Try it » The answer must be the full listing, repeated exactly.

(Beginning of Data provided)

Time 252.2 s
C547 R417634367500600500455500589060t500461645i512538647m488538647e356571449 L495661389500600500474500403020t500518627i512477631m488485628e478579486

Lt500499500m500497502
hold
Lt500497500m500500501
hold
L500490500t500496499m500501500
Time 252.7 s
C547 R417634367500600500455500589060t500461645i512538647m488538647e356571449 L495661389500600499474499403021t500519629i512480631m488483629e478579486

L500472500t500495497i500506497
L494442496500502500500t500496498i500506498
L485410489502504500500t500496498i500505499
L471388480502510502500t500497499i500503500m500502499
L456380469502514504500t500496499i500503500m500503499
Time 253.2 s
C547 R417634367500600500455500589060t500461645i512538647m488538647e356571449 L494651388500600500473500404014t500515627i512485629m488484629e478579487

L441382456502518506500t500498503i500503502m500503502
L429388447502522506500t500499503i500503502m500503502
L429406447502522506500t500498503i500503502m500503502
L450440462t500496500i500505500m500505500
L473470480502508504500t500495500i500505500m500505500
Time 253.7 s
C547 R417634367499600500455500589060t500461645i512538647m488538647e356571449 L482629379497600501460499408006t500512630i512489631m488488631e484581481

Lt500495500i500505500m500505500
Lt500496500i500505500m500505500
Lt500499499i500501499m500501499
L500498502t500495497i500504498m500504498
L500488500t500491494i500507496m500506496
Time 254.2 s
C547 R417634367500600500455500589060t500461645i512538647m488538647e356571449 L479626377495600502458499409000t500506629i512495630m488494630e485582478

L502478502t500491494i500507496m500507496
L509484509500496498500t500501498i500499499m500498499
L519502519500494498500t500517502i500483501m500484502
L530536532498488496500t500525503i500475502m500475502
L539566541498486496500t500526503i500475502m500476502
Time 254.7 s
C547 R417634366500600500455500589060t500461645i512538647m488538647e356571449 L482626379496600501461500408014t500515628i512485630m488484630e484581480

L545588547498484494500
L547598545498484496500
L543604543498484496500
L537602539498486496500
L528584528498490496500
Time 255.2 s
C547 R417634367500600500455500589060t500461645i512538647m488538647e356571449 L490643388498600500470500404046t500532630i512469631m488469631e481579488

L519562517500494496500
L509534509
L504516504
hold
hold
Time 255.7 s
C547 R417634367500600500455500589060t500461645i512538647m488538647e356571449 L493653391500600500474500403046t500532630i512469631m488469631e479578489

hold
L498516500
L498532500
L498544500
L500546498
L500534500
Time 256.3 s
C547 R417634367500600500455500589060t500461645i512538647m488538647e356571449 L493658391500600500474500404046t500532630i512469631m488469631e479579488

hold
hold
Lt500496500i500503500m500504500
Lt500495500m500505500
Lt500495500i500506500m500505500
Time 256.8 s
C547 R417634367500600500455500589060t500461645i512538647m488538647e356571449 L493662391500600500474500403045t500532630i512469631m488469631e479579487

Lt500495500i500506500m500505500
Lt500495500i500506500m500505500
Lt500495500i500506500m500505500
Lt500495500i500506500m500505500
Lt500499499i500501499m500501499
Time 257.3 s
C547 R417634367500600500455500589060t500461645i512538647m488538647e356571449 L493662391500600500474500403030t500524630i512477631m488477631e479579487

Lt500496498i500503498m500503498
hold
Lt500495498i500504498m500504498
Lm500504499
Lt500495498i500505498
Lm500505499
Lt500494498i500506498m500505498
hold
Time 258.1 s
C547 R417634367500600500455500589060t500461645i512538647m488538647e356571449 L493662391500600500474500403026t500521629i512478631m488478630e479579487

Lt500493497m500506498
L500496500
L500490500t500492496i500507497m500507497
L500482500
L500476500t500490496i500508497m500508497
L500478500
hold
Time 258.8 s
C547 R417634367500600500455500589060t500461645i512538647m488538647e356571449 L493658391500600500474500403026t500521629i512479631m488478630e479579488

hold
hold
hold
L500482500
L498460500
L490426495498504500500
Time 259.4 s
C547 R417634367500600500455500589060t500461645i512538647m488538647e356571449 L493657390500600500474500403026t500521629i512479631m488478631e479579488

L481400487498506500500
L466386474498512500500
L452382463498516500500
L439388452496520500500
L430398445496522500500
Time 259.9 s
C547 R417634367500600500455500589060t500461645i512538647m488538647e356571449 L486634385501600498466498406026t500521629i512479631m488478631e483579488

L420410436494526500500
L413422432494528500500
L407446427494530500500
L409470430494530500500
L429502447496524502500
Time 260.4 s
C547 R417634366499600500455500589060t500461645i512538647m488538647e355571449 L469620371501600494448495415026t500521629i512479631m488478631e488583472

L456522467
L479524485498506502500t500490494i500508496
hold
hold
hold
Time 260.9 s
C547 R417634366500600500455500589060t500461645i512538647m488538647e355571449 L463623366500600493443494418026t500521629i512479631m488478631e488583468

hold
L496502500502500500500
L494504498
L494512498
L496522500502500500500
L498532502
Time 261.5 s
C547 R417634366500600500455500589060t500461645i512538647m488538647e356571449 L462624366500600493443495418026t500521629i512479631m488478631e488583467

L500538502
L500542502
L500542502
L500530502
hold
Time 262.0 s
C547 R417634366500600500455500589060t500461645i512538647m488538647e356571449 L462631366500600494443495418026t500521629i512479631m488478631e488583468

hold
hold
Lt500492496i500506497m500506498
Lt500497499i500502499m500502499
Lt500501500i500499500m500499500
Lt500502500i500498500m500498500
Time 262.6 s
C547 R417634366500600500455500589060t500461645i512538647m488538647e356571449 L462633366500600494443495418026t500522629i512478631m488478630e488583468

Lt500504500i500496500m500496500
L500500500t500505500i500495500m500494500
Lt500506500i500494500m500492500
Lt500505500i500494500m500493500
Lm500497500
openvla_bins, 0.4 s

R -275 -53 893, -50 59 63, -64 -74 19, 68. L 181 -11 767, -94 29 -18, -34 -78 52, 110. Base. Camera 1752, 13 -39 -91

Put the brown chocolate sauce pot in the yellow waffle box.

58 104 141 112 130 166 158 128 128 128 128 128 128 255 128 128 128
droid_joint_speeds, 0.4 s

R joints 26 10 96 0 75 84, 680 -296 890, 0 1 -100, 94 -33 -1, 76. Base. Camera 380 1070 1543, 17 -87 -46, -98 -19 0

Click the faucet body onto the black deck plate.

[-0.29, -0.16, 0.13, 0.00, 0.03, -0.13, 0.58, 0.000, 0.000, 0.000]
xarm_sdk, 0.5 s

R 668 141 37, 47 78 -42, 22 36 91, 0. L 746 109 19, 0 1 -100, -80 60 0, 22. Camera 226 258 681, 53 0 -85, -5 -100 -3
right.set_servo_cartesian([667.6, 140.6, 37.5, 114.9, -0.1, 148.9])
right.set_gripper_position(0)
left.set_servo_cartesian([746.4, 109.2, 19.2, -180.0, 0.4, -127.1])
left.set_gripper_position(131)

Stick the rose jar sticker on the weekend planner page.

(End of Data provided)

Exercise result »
Time 252.2 s
C547 R417634367500600500455500589060t500461645i512538647m488538647e356571449 L495661389500600500474500403020t500518627i512477631m488485628e478579486

Lt500499500m500497502
hold
Lt500497500m500500501
hold
L500490500t500496499m500501500
Time 252.7 s
C547 R417634367500600500455500589060t500461645i512538647m488538647e356571449 L495661389500600499474499403021t500519629i512480631m488483629e478579486

L500472500t500495497i500506497
L494442496500502500500t500496498i500506498
L485410489502504500500t500496498i500505499
L471388480502510502500t500497499i500503500m500502499
L456380469502514504500t500496499i500503500m500503499
Time 253.2 s
C547 R417634367500600500455500589060t500461645i512538647m488538647e356571449 L494651388500600500473500404014t500515627i512485629m488484629e478579487

L441382456502518506500t500498503i500503502m500503502
L429388447502522506500t500499503i500503502m500503502
L429406447502522506500t500498503i500503502m500503502
L450440462t500496500i500505500m500505500
L473470480502508504500t500495500i500505500m500505500
Time 253.7 s
C547 R417634367499600500455500589060t500461645i512538647m488538647e356571449 L482629379497600501460499408006t500512630i512489631m488488631e484581481

Lt500495500i500505500m500505500
Lt500496500i500505500m500505500
Lt500499499i500501499m500501499
L500498502t500495497i500504498m500504498
L500488500t500491494i500507496m500506496
Time 254.2 s
C547 R417634367500600500455500589060t500461645i512538647m488538647e356571449 L479626377495600502458499409000t500506629i512495630m488494630e485582478

L502478502t500491494i500507496m500507496
L509484509500496498500t500501498i500499499m500498499
L519502519500494498500t500517502i500483501m500484502
L530536532498488496500t500525503i500475502m500475502
L539566541498486496500t500526503i500475502m500476502
Time 254.7 s
C547 R417634366500600500455500589060t500461645i512538647m488538647e356571449 L482626379496600501461500408014t500515628i512485630m488484630e484581480

L545588547498484494500
L547598545498484496500
L543604543498484496500
L537602539498486496500
L528584528498490496500
Time 255.2 s
C547 R417634367500600500455500589060t500461645i512538647m488538647e356571449 L490643388498600500470500404046t500532630i512469631m488469631e481579488

L519562517500494496500
L509534509
L504516504
hold
hold
Time 255.7 s
C547 R417634367500600500455500589060t500461645i512538647m488538647e356571449 L493653391500600500474500403046t500532630i512469631m488469631e479578489

hold
L498516500
L498532500
L498544500
L500546498
L500534500
Time 256.3 s
C547 R417634367500600500455500589060t500461645i512538647m488538647e356571449 L493658391500600500474500404046t500532630i512469631m488469631e479579488

hold
hold
Lt500496500i500503500m500504500
Lt500495500m500505500
Lt500495500i500506500m500505500
Time 256.8 s
C547 R417634367500600500455500589060t500461645i512538647m488538647e356571449 L493662391500600500474500403045t500532630i512469631m488469631e479579487

Lt500495500i500506500m500505500
Lt500495500i500506500m500505500
Lt500495500i500506500m500505500
Lt500495500i500506500m500505500
Lt500499499i500501499m500501499
Time 257.3 s
C547 R417634367500600500455500589060t500461645i512538647m488538647e356571449 L493662391500600500474500403030t500524630i512477631m488477631e479579487

Lt500496498i500503498m500503498
hold
Lt500495498i500504498m500504498
Lm500504499
Lt500495498i500505498
Lm500505499
Lt500494498i500506498m500505498
hold
Time 258.1 s
C547 R417634367500600500455500589060t500461645i512538647m488538647e356571449 L493662391500600500474500403026t500521629i512478631m488478630e479579487

Lt500493497m500506498
L500496500
L500490500t500492496i500507497m500507497
L500482500
L500476500t500490496i500508497m500508497
L500478500
hold
Time 258.8 s
C547 R417634367500600500455500589060t500461645i512538647m488538647e356571449 L493658391500600500474500403026t500521629i512479631m488478630e479579488

hold
hold
hold
L500482500
L498460500
L490426495498504500500
Time 259.4 s
C547 R417634367500600500455500589060t500461645i512538647m488538647e356571449 L493657390500600500474500403026t500521629i512479631m488478631e479579488

L481400487498506500500
L466386474498512500500
L452382463498516500500
L439388452496520500500
L430398445496522500500
Time 259.9 s
C547 R417634367500600500455500589060t500461645i512538647m488538647e356571449 L486634385501600498466498406026t500521629i512479631m488478631e483579488

L420410436494526500500
L413422432494528500500
L407446427494530500500
L409470430494530500500
L429502447496524502500
Time 260.4 s
C547 R417634366499600500455500589060t500461645i512538647m488538647e355571449 L469620371501600494448495415026t500521629i512479631m488478631e488583472

L456522467
L479524485498506502500t500490494i500508496
hold
hold
hold
Time 260.9 s
C547 R417634366500600500455500589060t500461645i512538647m488538647e355571449 L463623366500600493443494418026t500521629i512479631m488478631e488583468

hold
L496502500502500500500
L494504498
L494512498
L496522500502500500500
L498532502
Time 261.5 s
C547 R417634366500600500455500589060t500461645i512538647m488538647e356571449 L462624366500600493443495418026t500521629i512479631m488478631e488583467

L500538502
L500542502
L500542502
L500530502
hold
Time 262.0 s
C547 R417634366500600500455500589060t500461645i512538647m488538647e356571449 L462631366500600494443495418026t500521629i512479631m488478631e488583468

hold
hold
Lt500492496i500506497m500506498
Lt500497499i500502499m500502499
Lt500501500i500499500m500499500
Lt500502500i500498500m500498500
Time 262.6 s
C547 R417634366500600500455500589060t500461645i512538647m488538647e356571449 L462633366500600494443495418026t500522629i512478631m488478630e488583468

Lt500504500i500496500m500496500
L500500500t500505500i500495500m500494500
Lt500506500i500494500m500492500
Lt500505500i500494500m500493500
Lm500497500
openvla_bins, 0.4 s

R -275 -53 893, -50 59 63, -64 -74 19, 68. L 181 -11 767, -94 29 -18, -34 -78 52, 110. Base. Camera 1752, 13 -39 -91

Put the brown chocolate sauce pot in the yellow waffle box.

58 104 141 112 130 166 158 128 128 128 128 128 128 255 128 128 128
droid_joint_speeds, 0.4 s

R joints 26 10 96 0 75 84, 680 -296 890, 0 1 -100, 94 -33 -1, 76. Base. Camera 380 1070 1543, 17 -87 -46, -98 -19 0

Click the faucet body onto the black deck plate.

[-0.29, -0.16, 0.13, 0.00, 0.03, -0.13, 0.58, 0.000, 0.000, 0.000]
xarm_sdk, 0.5 s

R 668 141 37, 47 78 -42, 22 36 91, 0. L 746 109 19, 0 1 -100, -80 60 0, 22. Camera 226 258 681, 53 0 -85, -5 -100 -3
right.set_servo_cartesian([667.6, 140.6, 37.5, 114.9, -0.1, 148.9])
right.set_gripper_position(0)
left.set_servo_cartesian([746.4, 109.2, 19.2, -180.0, 0.4, -127.1])
left.set_gripper_position(131)

Stick the rose jar sticker on the weekend planner page.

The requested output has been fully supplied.